Dennis had a job by then, a full-time one. He had worked at a supermarket since the time he was old enough, earning enough money to support his car, that MG, and have some to spend on what he wanted. But that wasn't the kind of job he wanted once he graduated from high school. College might lie somewhere in the future, but not now. He would pass it up for the moment and get a job that would make use of his skills with the computer and would earn him some money. He might have gone to work for his father's computer consulting firm, for which he had done work over the summers in the past. He decided to pass up that chance. At some time in the future he could always go to work there, just as he was sure he could also decide to go on to college if he ever wanted. Now he got a job with an insurance company, Aetna Life and Casualty, and he was earning $375 a week. It was enough money to buy anything Karin might want or anything he might want to give her.

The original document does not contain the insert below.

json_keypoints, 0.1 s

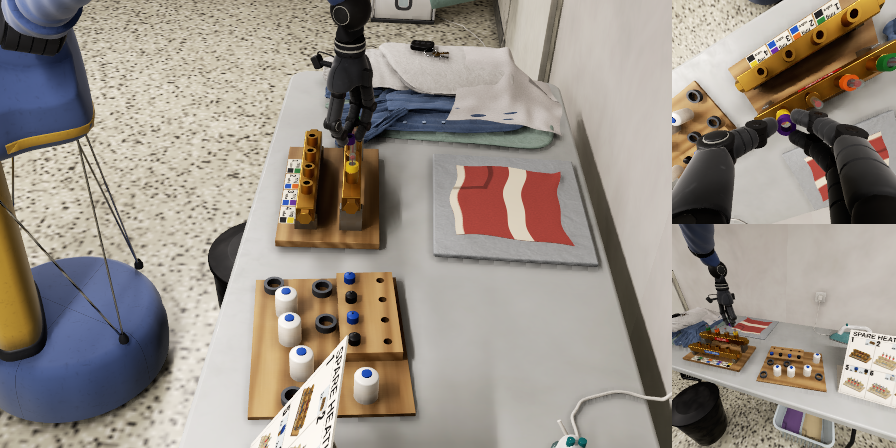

Late one Saturday afternoon in mid-June they drove into Hartford and had what Dennis called a picnic. It turned into a momentous day in their relationship. “Not in a very long time have I enjoyed another person's company as much,” Dennis wrote. “We
do
get along wonderfully. Our picnic turned out to be a sign stealing fest and secretly I was amazed and amused by her brazen talent, and iron nerves for this. What a good day.”

Remembering the same escapade, Karin wrote that they wandered all over Hartford, having a wonderful time, particularly stealing signs off the fences and walls of the Civic Center, the parking lot by the State Capitol and elsewhere.

With the stolen signs in the trunk of Dennis's MG, they were unwilling just to drive back home, say good-bye, and go their own ways for the rest of the evening. They went to a movie.

According to Karin, all they did was hold hands.

Dennis had fuller memories, as he confided to his diary:

By interpreting what she said after the movie, we weren't gonna go home right away and she wasn't hungry. At my best guess, we ended up down at the Meadows. It made me happy to find her so overwhelmed by the area which I managed, for so long, to take for granted. Again I was amazed and amused and even grateful of her appreciation. It was a beautiful night. Now, in all honesty, what progressed in the car went
far
beyond my most aggressive feelings. Without getting intently graphic, I might say that what happened did so
very
fast. Never were my intentions
that
. Not on a “first date.”

In Karin's diary she wrote that once they left the movie theater they drove down to a field at the edge of the Connecticut River. There Dennis kissed her for the first time. “Very interesting,” she wrote. It was after two in the morning by the time they reached the condos on Butternut Drive. Joyce was waiting up. She was furious. She lashed out at Karin with all her vitriol. But to Karin's surprise and delight, Joyce did not declare Dennis off limits; indeed, she said that Karin could even see him again the next day.